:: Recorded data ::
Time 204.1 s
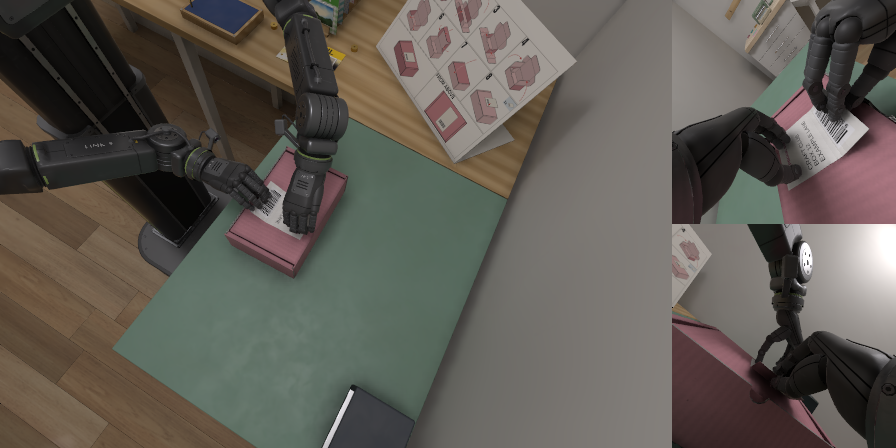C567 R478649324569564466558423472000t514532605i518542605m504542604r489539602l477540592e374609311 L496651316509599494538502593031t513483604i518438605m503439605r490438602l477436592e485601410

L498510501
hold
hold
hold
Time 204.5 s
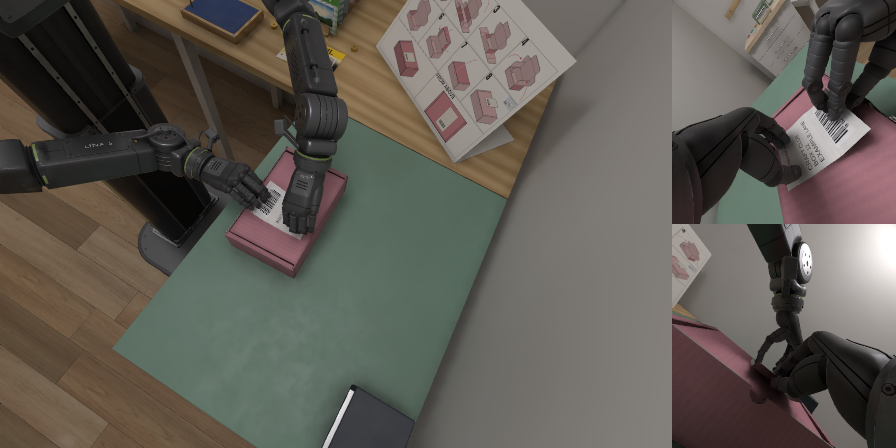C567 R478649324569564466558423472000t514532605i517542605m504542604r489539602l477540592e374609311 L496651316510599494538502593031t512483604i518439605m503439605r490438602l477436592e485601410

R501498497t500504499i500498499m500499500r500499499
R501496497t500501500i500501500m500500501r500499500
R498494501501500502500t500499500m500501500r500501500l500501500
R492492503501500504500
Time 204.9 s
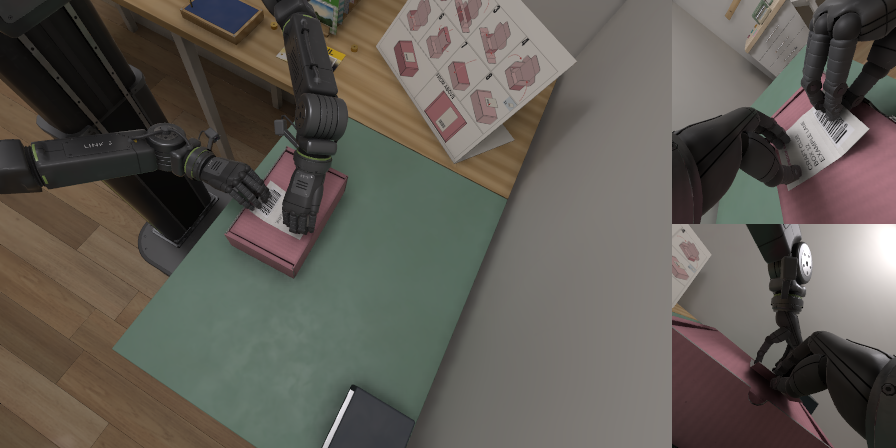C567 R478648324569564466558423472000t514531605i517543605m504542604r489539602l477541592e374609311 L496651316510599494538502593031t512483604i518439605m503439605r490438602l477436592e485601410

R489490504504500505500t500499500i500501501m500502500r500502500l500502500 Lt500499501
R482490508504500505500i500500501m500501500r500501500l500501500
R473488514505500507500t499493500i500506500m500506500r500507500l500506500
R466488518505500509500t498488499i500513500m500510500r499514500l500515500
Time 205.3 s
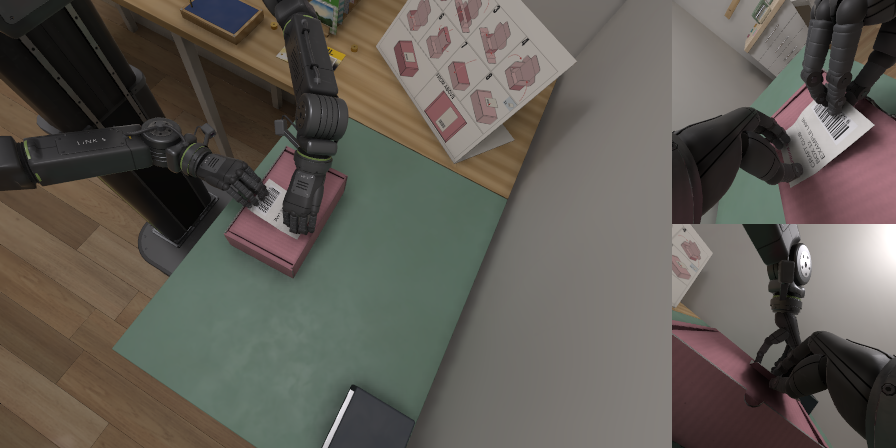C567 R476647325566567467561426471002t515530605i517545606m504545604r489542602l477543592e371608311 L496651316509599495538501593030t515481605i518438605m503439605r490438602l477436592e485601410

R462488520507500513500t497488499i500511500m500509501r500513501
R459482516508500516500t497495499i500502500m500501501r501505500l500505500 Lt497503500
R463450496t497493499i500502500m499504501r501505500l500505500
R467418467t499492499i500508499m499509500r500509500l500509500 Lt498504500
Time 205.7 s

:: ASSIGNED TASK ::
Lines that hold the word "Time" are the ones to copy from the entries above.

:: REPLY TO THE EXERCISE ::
Time 204.1 s
Time 204.5 s
Time 204.9 s
Time 205.3 s
Time 205.7 s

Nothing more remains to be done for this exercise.